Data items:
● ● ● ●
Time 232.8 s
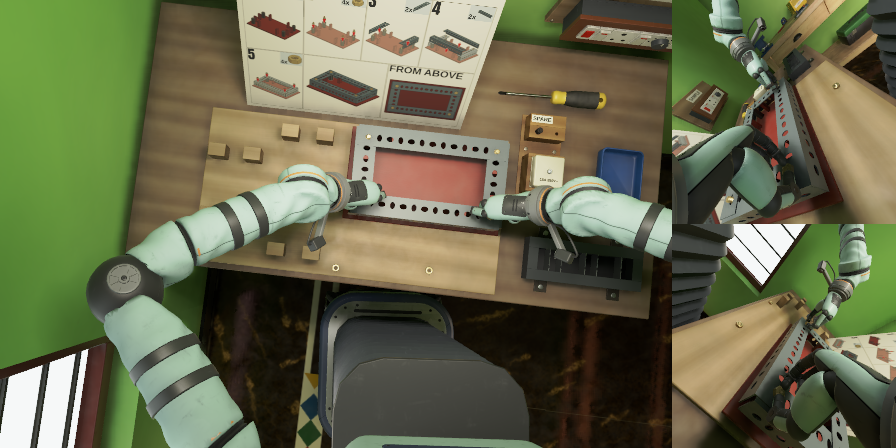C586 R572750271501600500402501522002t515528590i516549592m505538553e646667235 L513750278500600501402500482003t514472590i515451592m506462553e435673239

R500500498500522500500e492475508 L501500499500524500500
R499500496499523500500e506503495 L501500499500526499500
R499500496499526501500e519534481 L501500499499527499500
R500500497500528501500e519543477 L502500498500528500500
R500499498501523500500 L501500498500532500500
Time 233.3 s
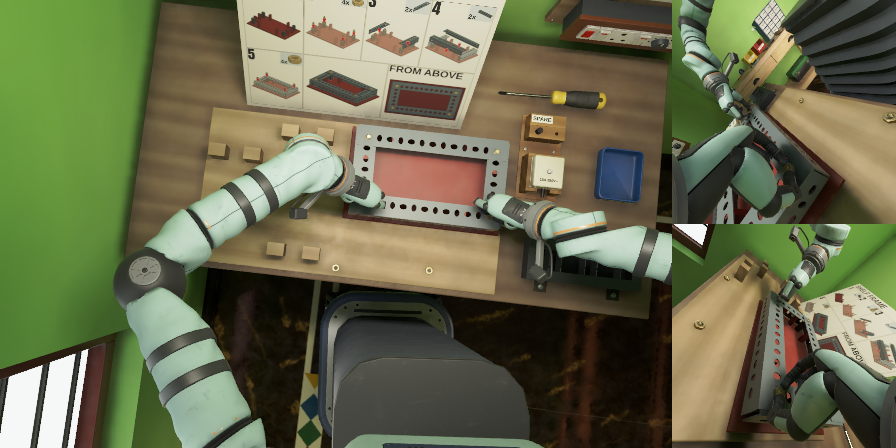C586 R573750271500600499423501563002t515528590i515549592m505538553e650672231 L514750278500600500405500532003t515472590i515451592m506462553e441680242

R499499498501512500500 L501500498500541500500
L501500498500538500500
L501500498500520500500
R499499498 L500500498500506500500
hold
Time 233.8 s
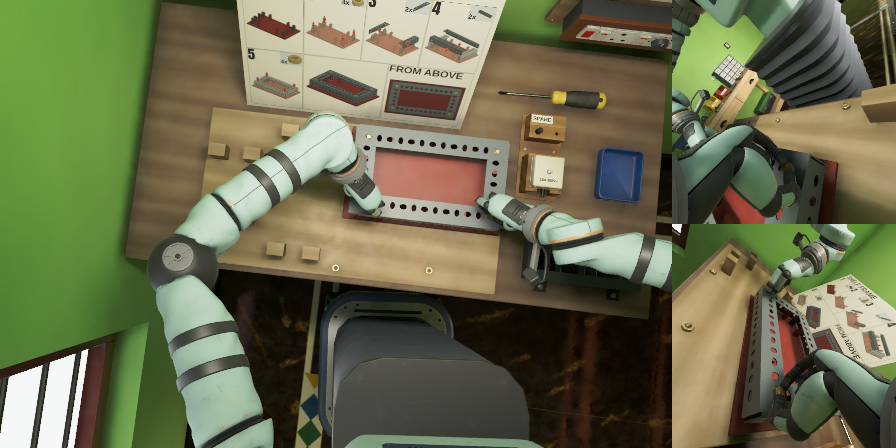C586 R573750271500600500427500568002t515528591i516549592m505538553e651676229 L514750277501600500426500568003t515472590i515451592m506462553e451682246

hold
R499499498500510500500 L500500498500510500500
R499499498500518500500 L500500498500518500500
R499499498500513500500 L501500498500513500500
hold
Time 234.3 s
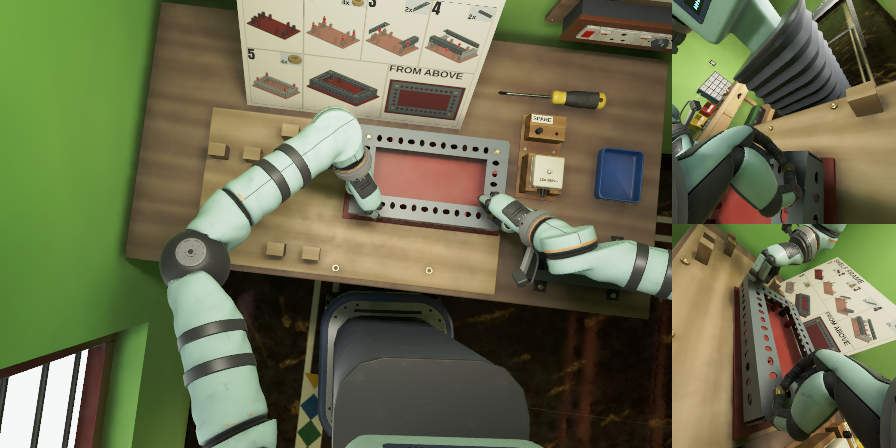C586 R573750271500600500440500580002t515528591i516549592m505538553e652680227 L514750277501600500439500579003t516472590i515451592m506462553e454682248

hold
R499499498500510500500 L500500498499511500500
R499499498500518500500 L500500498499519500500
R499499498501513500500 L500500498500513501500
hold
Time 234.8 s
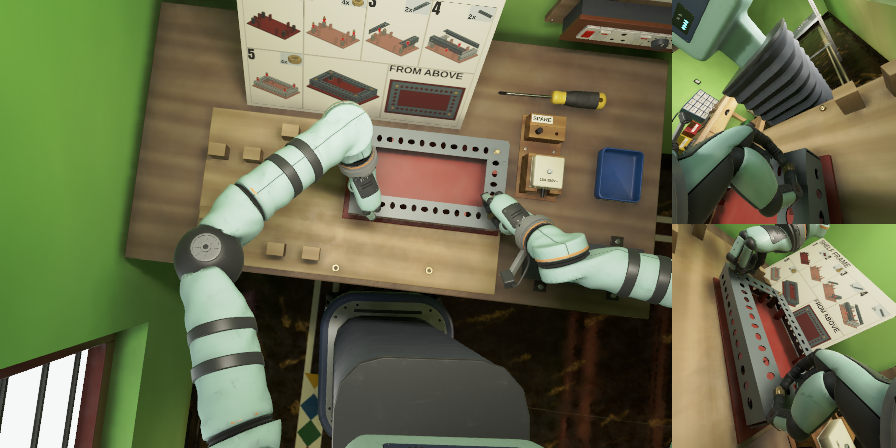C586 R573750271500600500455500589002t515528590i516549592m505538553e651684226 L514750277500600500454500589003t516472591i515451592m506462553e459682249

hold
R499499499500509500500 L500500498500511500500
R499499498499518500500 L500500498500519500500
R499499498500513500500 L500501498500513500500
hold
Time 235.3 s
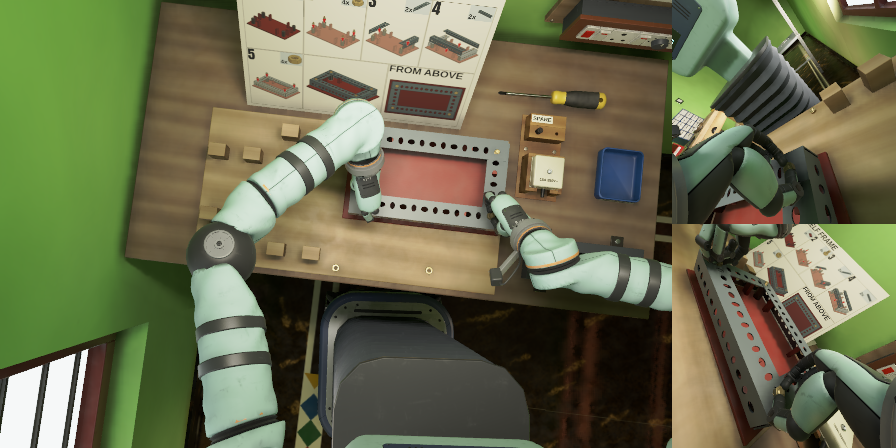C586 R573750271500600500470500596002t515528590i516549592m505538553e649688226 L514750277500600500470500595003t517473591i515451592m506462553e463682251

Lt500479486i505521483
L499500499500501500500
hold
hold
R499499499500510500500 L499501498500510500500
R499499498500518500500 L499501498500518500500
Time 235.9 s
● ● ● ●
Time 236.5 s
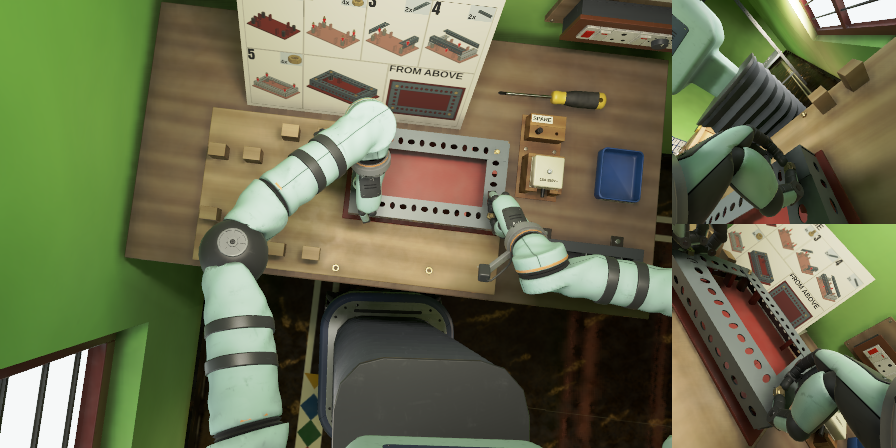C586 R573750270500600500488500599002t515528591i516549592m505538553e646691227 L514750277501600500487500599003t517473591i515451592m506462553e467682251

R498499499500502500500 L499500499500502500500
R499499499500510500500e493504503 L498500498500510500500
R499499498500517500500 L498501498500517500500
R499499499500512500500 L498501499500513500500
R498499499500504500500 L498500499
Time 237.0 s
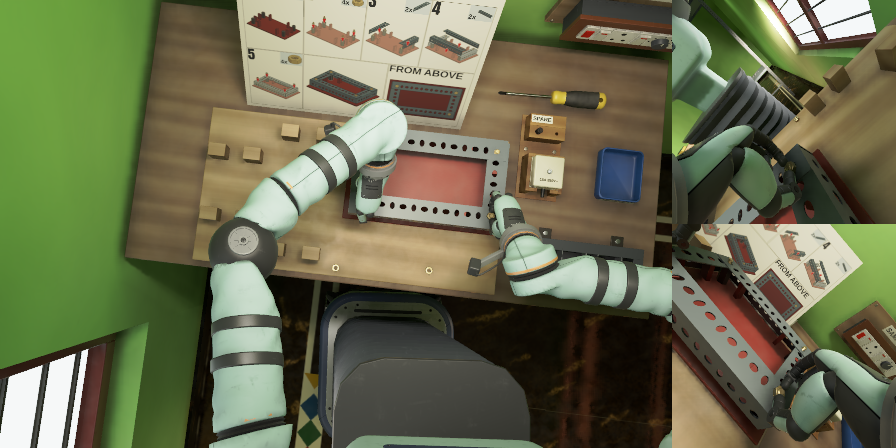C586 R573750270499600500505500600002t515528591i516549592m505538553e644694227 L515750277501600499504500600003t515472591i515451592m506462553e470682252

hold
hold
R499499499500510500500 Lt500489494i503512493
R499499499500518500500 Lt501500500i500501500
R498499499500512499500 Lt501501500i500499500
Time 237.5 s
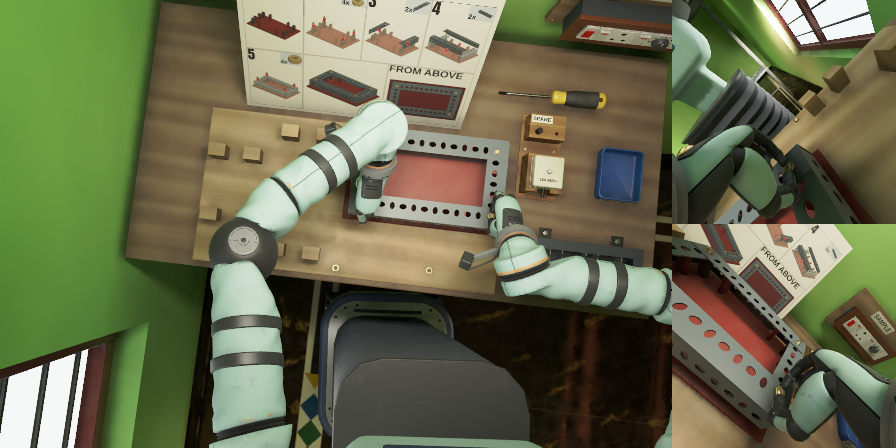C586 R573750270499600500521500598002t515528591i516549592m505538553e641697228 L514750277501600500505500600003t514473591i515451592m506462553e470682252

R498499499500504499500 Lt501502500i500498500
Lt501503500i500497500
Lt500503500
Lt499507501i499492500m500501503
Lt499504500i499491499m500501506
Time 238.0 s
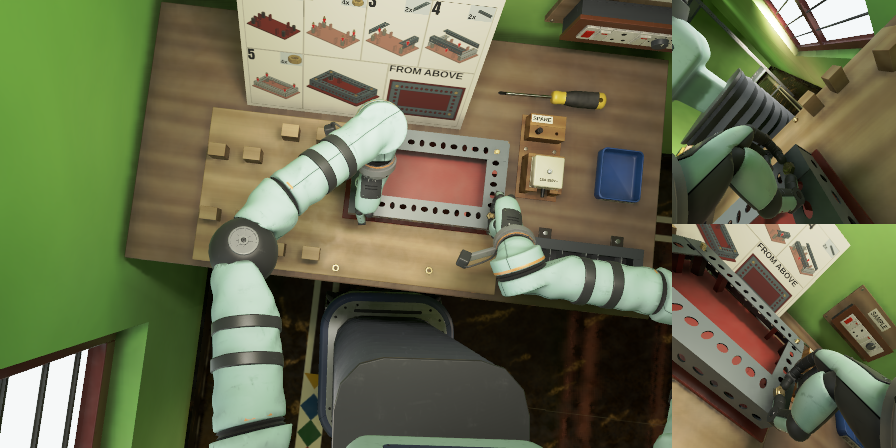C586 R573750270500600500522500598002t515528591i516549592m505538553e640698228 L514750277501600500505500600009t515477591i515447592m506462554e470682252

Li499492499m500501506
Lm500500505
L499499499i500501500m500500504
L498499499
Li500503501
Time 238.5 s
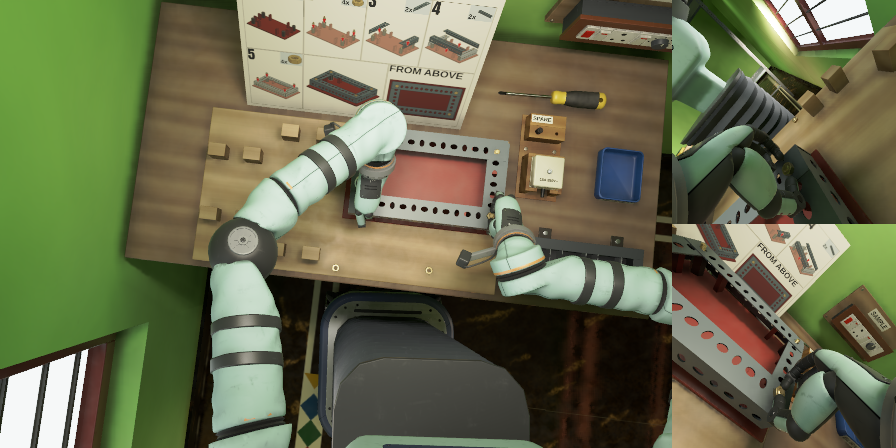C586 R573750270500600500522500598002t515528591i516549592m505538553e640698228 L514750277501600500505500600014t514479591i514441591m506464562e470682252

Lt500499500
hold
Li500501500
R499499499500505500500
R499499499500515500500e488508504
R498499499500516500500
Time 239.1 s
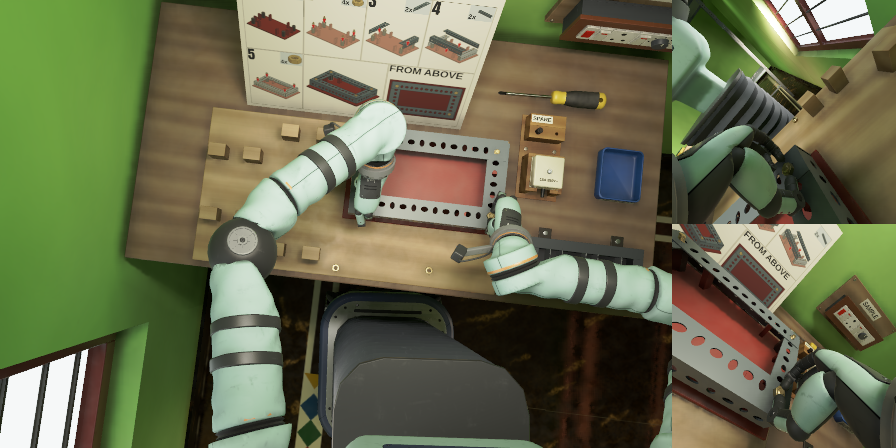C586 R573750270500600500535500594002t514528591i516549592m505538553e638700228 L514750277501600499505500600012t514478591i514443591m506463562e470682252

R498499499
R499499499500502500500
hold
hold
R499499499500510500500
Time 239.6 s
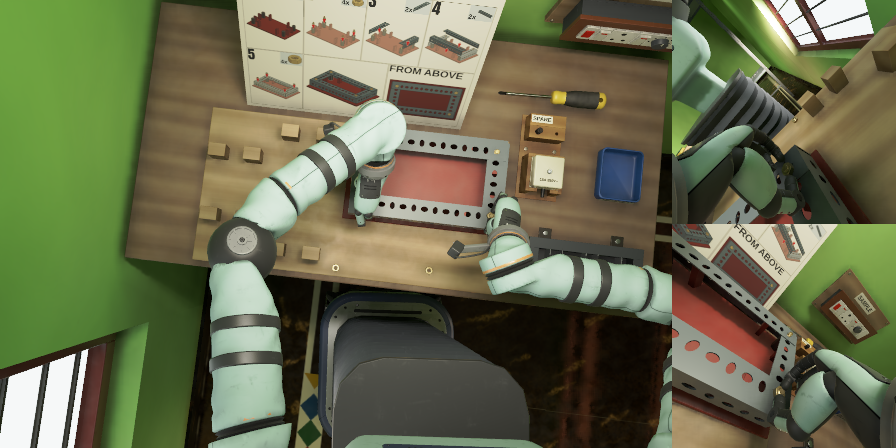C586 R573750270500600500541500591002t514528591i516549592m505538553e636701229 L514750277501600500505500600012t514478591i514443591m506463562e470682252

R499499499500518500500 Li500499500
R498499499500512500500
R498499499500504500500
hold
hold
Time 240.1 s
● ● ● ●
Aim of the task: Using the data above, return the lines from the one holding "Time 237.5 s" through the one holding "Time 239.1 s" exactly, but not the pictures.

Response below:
Time 237.5 s
C586 R573750270499600500521500598002t515528591i516549592m505538553e641697228 L514750277501600500505500600003t514473591i515451592m506462553e470682252

R498499499500504499500 Lt501502500i500498500
Lt501503500i500497500
Lt500503500
Lt499507501i499492500m500501503
Lt499504500i499491499m500501506
Time 238.0 s
C586 R573750270500600500522500598002t515528591i516549592m505538553e640698228 L514750277501600500505500600009t515477591i515447592m506462554e470682252

Li499492499m500501506
Lm500500505
L499499499i500501500m500500504
L498499499
Li500503501
Time 238.5 s
C586 R573750270500600500522500598002t515528591i516549592m505538553e640698228 L514750277501600500505500600014t514479591i514441591m506464562e470682252

Lt500499500
hold
Li500501500
R499499499500505500500
R499499499500515500500e488508504
R498499499500516500500
Time 239.1 s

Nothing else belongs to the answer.